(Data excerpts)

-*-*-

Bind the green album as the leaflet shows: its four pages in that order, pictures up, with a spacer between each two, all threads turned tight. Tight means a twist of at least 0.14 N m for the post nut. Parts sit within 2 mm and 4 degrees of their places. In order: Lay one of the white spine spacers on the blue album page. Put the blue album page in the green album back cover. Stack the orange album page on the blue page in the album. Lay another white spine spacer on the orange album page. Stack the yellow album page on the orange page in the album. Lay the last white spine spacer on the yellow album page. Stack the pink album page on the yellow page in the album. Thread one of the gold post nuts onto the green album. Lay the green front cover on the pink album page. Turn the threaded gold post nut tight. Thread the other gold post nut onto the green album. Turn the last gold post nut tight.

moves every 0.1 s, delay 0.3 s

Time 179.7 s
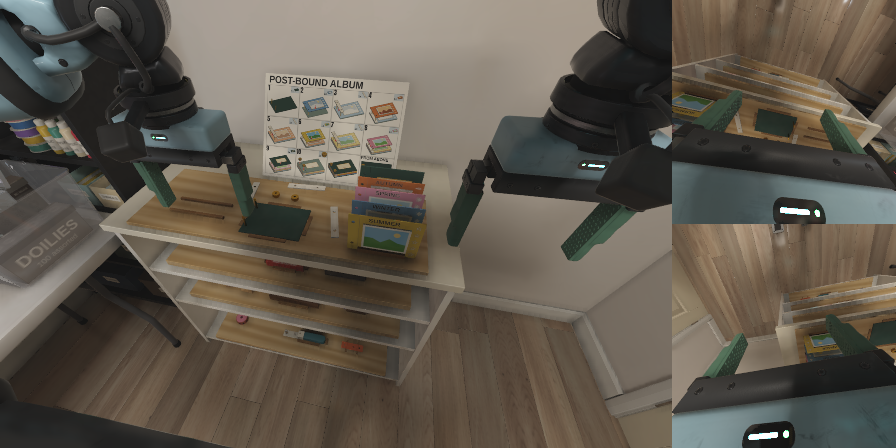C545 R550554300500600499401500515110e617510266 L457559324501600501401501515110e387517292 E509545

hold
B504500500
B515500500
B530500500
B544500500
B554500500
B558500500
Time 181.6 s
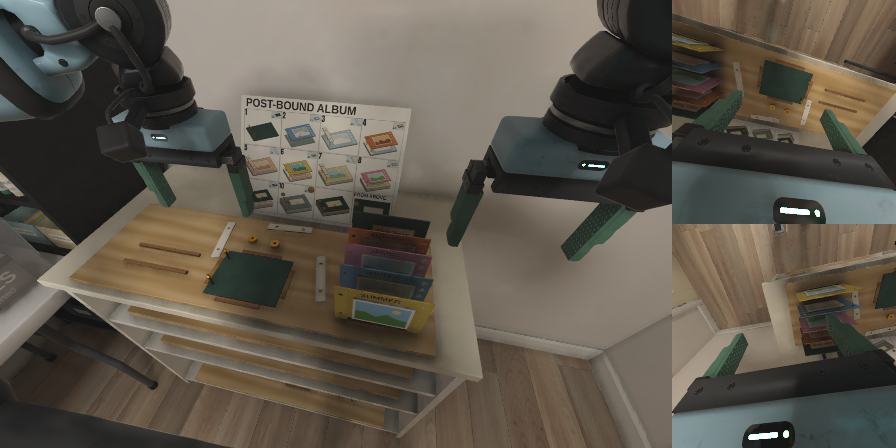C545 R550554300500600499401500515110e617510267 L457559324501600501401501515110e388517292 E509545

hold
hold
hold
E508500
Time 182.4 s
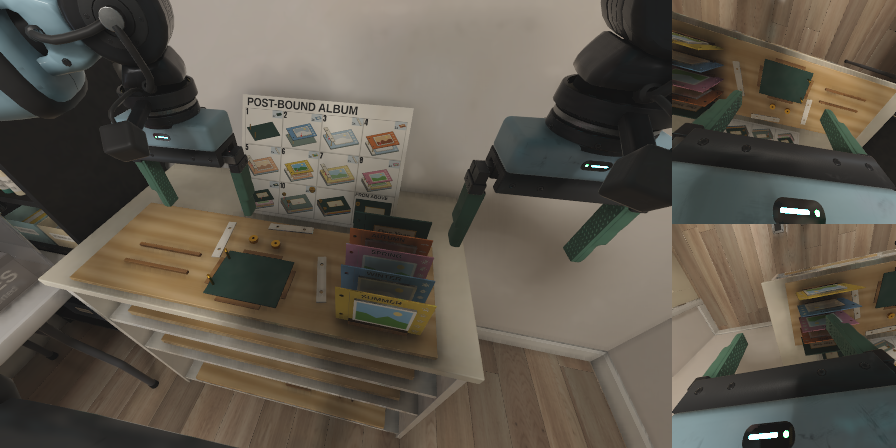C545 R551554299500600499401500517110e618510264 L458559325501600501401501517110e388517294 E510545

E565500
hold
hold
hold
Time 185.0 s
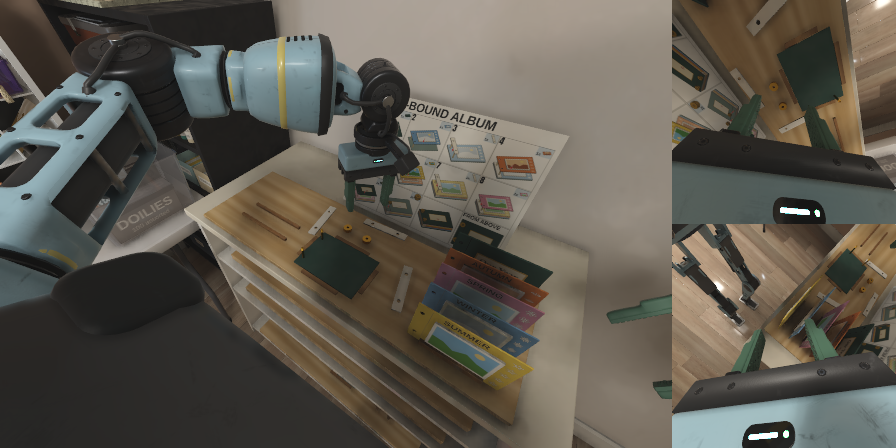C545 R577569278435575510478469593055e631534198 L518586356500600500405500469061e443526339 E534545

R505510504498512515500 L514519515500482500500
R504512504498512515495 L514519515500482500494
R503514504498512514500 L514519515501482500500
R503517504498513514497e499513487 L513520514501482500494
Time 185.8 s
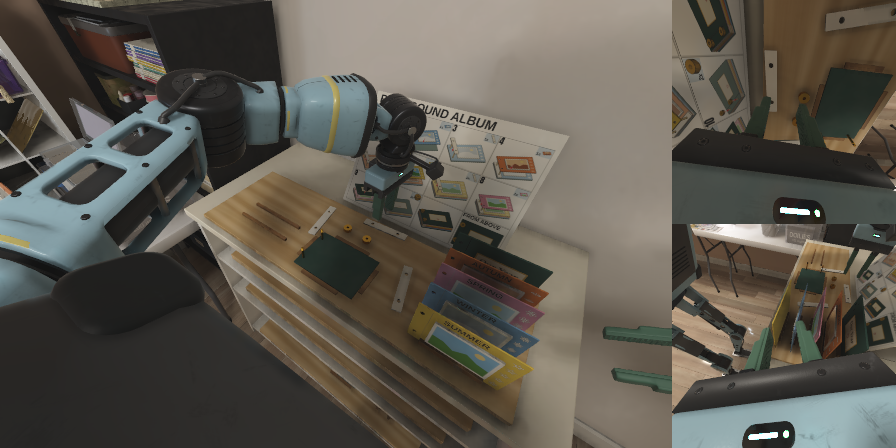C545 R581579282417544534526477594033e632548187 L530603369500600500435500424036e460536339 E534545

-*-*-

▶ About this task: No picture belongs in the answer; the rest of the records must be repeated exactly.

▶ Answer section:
Bind the green album as the leaflet shows: its four pages in that order, pictures up, with a spacer between each two, all threads turned tight. Tight means a twist of at least 0.14 N m for the post nut. Parts sit within 2 mm and 4 degrees of their places. In order: Lay one of the white spine spacers on the blue album page. Put the blue album page in the green album back cover. Stack the orange album page on the blue page in the album. Lay another white spine spacer on the orange album page. Stack the yellow album page on the orange page in the album. Lay the last white spine spacer on the yellow album page. Stack the pink album page on the yellow page in the album. Thread one of the gold post nuts onto the green album. Lay the green front cover on the pink album page. Turn the threaded gold post nut tight. Thread the other gold post nut onto the green album. Turn the last gold post nut tight.

moves every 0.1 s, delay 0.3 s

Time 179.7 s
C545 R550554300500600499401500515110e617510266 L457559324501600501401501515110e387517292 E509545

hold
B504500500
B515500500
B530500500
B544500500
B554500500
B558500500
Time 181.6 s
C545 R550554300500600499401500515110e617510267 L457559324501600501401501515110e388517292 E509545

hold
hold
hold
E508500
Time 182.4 s
C545 R551554299500600499401500517110e618510264 L458559325501600501401501517110e388517294 E510545

E565500
hold
hold
hold
Time 185.0 s
C545 R577569278435575510478469593055e631534198 L518586356500600500405500469061e443526339 E534545

R505510504498512515500 L514519515500482500500
R504512504498512515495 L514519515500482500494
R503514504498512514500 L514519515501482500500
R503517504498513514497e499513487 L513520514501482500494
Time 185.8 s
C545 R581579282417544534526477594033e632548187 L530603369500600500435500424036e460536339 E534545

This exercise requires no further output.